Perilla frutescens viene chiamata comunemente basilico cinese e del basilico qualcosa deve avere perché il suo nome antico, quello datole da Linneo (basionimo, cioè sinonimo ormai obsoleto) era Ocimum frutescens, cioè proprio lo stesso genere del basilico nostrano che si chiama Ocimum basilicum e deriva dal nome greco dato a questa pianta odorosa, ὤκῐμον. Da dove venga il suo nuovo nome, piccola pera, mi riesce difficile capire. Come molte asiatiche, la perilla sta conoscendo un periodo di grande successo, scelta come ornamentale per il suo fogliame, che è spesso rossastro e frastagliato, ma anche perché è specie commestibile e ricca di ingredienti salutari.
E’ arrivata nel mio giardino quasi per caso, un mazzo di erbette che la signora Mariana (di cui già ho parlato in questo post) mi ha letteralmente messo in mano, e io l’ho sistemata in un vasetto, senza sapere bene che cosa fosse. Caparbia come tutte le piante cinesi (ormai ho imparato a conoscerle), è diventata un cespuglio e ho dovuto trasferirla in terra, in un angoletto di fortuna, dove per tutta la scorsa estate si è contesa spazio e luce con altre varie piante da fiore.
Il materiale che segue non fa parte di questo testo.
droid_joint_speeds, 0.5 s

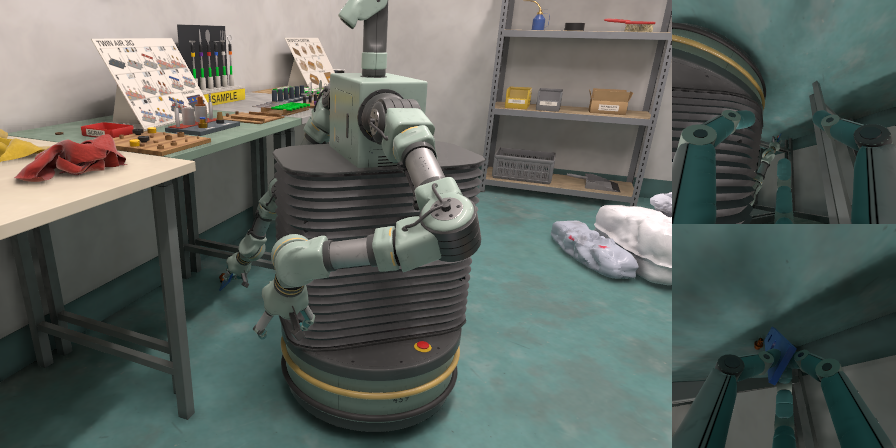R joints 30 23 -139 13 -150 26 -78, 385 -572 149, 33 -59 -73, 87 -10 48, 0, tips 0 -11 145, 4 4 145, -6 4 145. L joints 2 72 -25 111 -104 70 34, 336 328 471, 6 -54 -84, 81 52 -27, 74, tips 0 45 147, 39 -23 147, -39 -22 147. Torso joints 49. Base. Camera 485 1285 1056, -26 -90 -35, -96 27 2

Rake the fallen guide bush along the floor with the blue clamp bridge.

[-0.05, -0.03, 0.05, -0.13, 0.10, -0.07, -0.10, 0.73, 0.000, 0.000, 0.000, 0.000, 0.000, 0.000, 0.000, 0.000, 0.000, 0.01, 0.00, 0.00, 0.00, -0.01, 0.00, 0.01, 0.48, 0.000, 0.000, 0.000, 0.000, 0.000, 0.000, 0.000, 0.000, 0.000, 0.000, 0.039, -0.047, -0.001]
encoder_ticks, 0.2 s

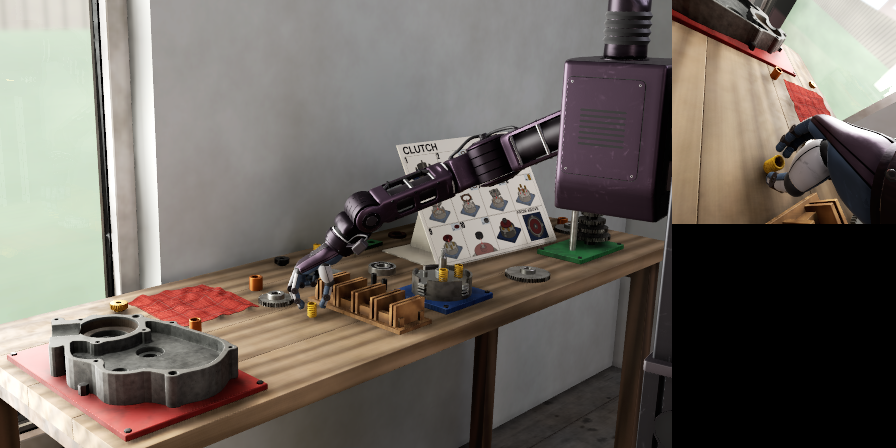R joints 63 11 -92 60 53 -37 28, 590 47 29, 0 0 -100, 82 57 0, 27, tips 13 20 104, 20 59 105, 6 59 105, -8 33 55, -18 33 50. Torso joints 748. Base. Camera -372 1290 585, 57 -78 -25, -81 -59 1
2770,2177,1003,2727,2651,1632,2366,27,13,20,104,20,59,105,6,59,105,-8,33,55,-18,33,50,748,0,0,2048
Il tagete e l’impatiens le sono letteralmente cresciuti sopra e lei è rimasta in ombra quasi totale, tanto che non avrei scommesso granché sul suo successo. Però l’estate 2022 è stata talmente calda e siccitosa, che quel posticino nell’ombra umida è stato per lei una grande fortuna. L’indomabile perilla è cresciuta, fiorita e ha inseminato l’aiuola per benino. Magari crescesse così il basilico nostrano!
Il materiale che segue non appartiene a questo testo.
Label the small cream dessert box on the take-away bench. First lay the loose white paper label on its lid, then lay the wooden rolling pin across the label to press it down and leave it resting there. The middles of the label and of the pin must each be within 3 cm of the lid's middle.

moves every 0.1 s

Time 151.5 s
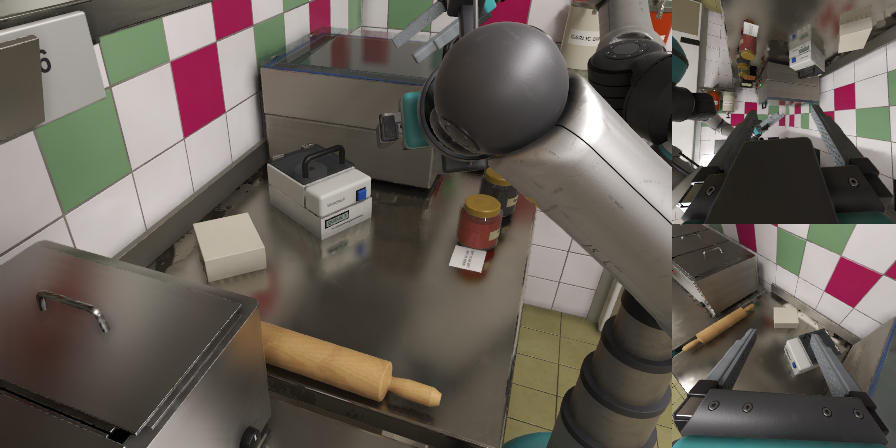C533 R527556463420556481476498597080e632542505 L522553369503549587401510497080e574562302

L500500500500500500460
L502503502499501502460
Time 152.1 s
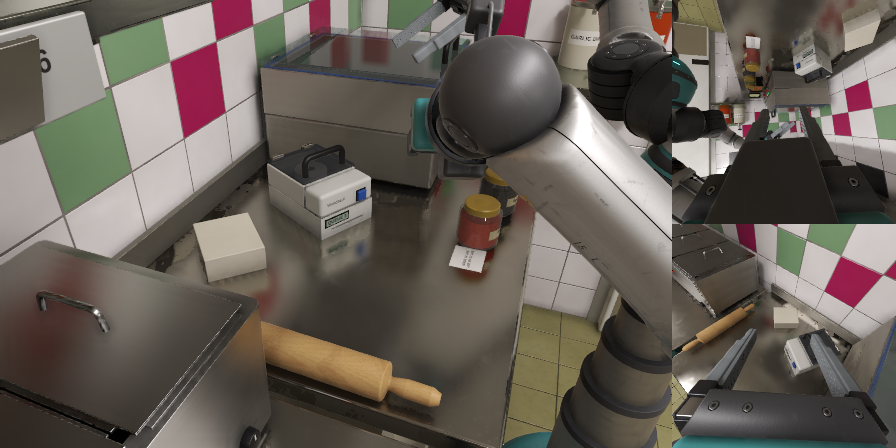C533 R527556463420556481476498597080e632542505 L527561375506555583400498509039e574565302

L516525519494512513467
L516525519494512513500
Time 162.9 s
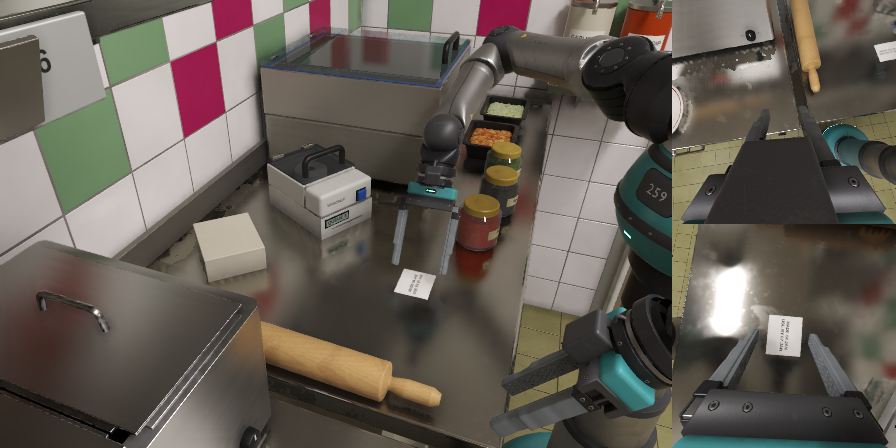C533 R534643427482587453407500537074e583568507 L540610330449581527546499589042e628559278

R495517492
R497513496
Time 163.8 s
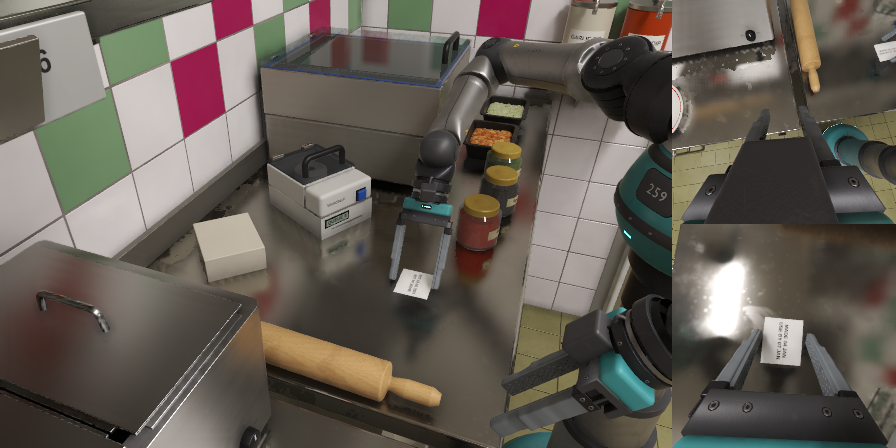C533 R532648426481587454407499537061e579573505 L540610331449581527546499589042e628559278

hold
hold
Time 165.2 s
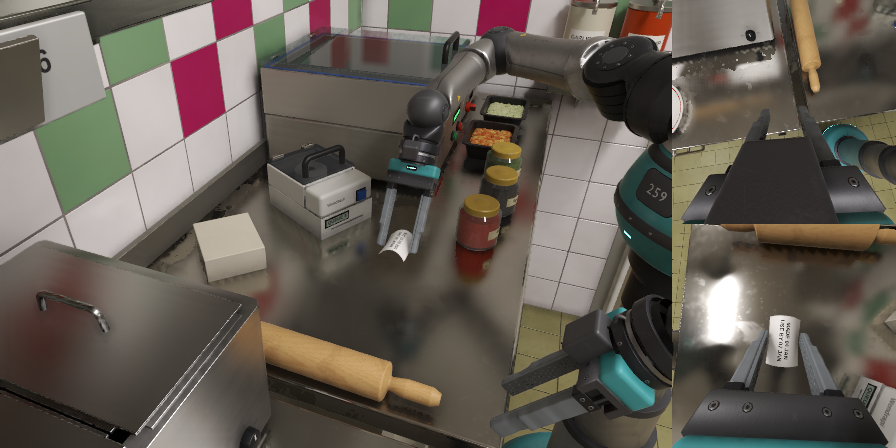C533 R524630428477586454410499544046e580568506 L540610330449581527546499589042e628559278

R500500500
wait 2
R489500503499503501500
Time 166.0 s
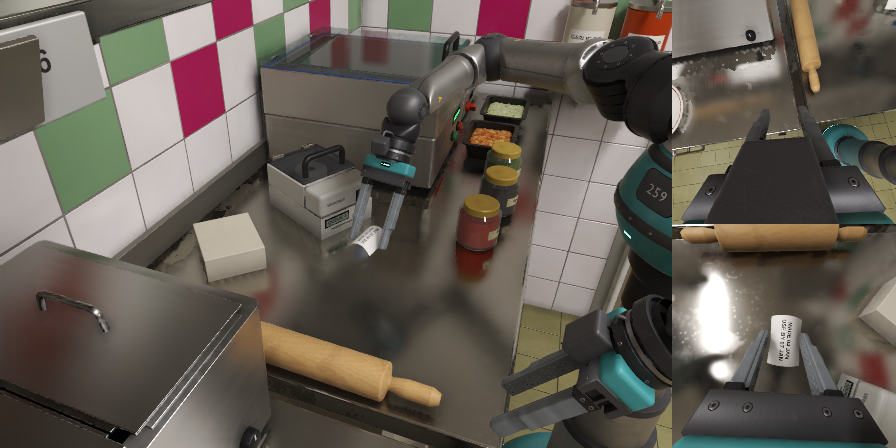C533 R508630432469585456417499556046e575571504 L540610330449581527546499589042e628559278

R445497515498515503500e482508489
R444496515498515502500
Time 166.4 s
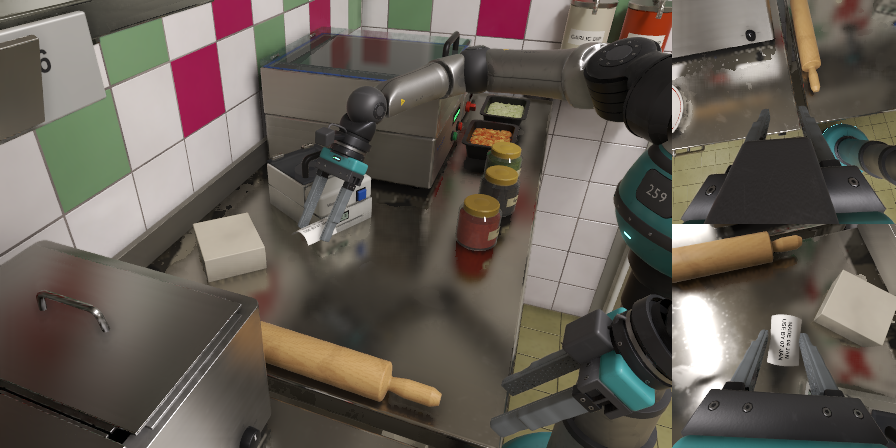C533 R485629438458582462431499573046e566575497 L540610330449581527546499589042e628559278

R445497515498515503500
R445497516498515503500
Ho recuperato i microscopici semi, anche se in realtà non era veramente necessario per mantenerla, dato che ci aveva già pensato da sola ed è rispuntata, impudente, dov’era l’anno scorso. Quella nata dai semi raccolti, l’ho sistemata fra l’erba aglina e la rosa banksiae e sole ne ha preso decisamente di più, crescendo un cespuglio folto, ricco di fiori rosa. Insomma è diventata proprio frutescens, che significa dal portamento arbustivo. Le foglie non si sono mai colorate di rosso scuro come nelle varietà più ornamentali, ma sono larghe e verde, con i bordi rossicci. Confesso che per ora non l’ho ancora assaggiata.
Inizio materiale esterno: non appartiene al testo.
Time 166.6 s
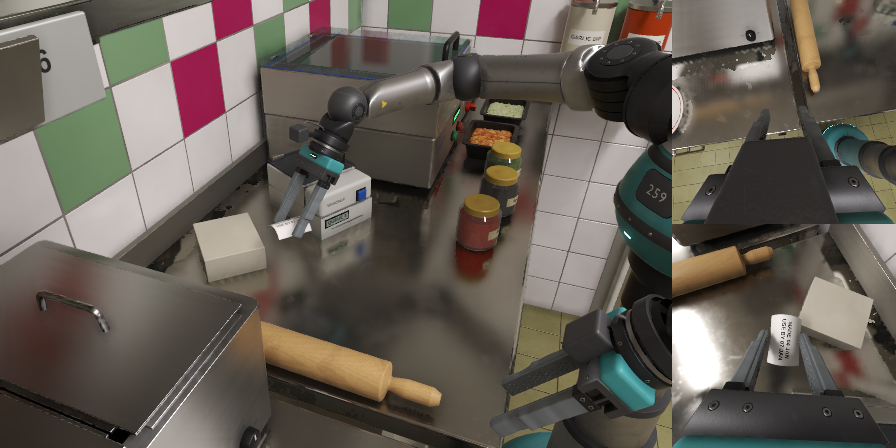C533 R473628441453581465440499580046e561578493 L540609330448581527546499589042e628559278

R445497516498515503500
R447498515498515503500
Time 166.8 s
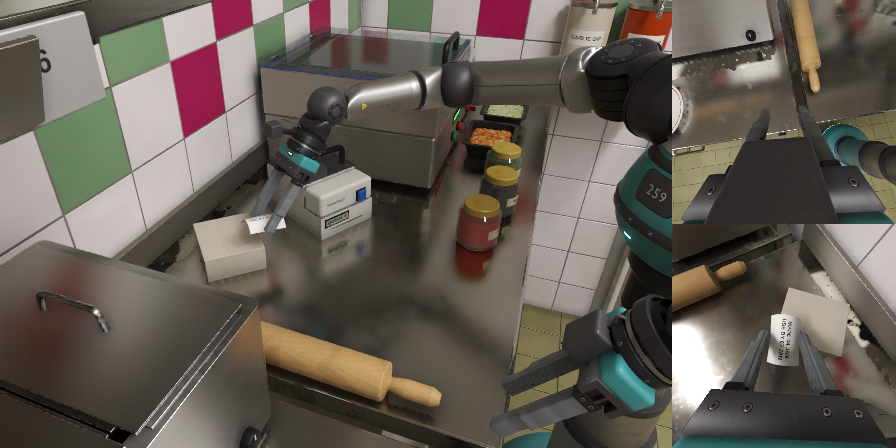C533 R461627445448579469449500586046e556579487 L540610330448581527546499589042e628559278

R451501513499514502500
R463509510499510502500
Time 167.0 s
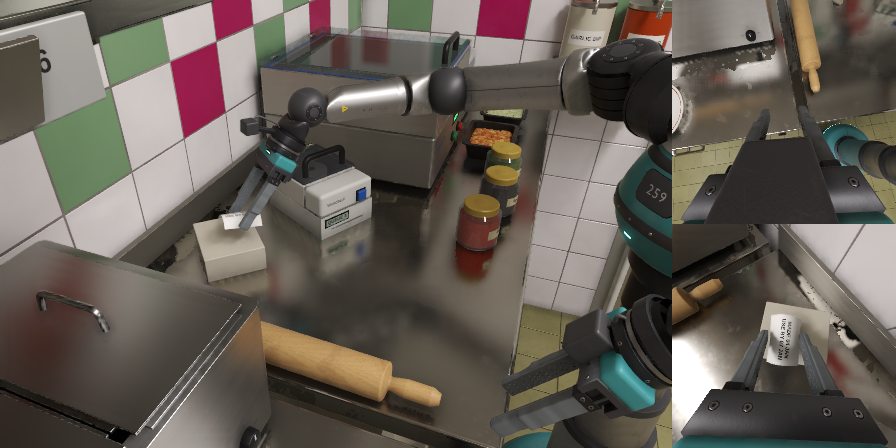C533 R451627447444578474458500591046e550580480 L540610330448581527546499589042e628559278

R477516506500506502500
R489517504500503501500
Quest’erba è ampiamente utilizzata nella cucina giapponese, dove si chiama egoma, e può certamente arricchire le nostre insalate di quel gusto orientale che stimola l’appetito. Un altro dei suoi nomi asiatici è shiso, che distingue tuttavia la varietà crispa con foglie decisamente rosse. Molte pagine si dilungano sulle sue virtù quasi miracolose, definendola per esempio ‘la pianta che allunga la vita di dieci anni’. Naturalmente tutto questo è divertente, ma forse quest’erbetta non ha bisogno di tutta questa campagna promozionale. Mi pare piuttosto spavalda e certamente baderà anche troppo bene a se stessa e alla sua diffusione.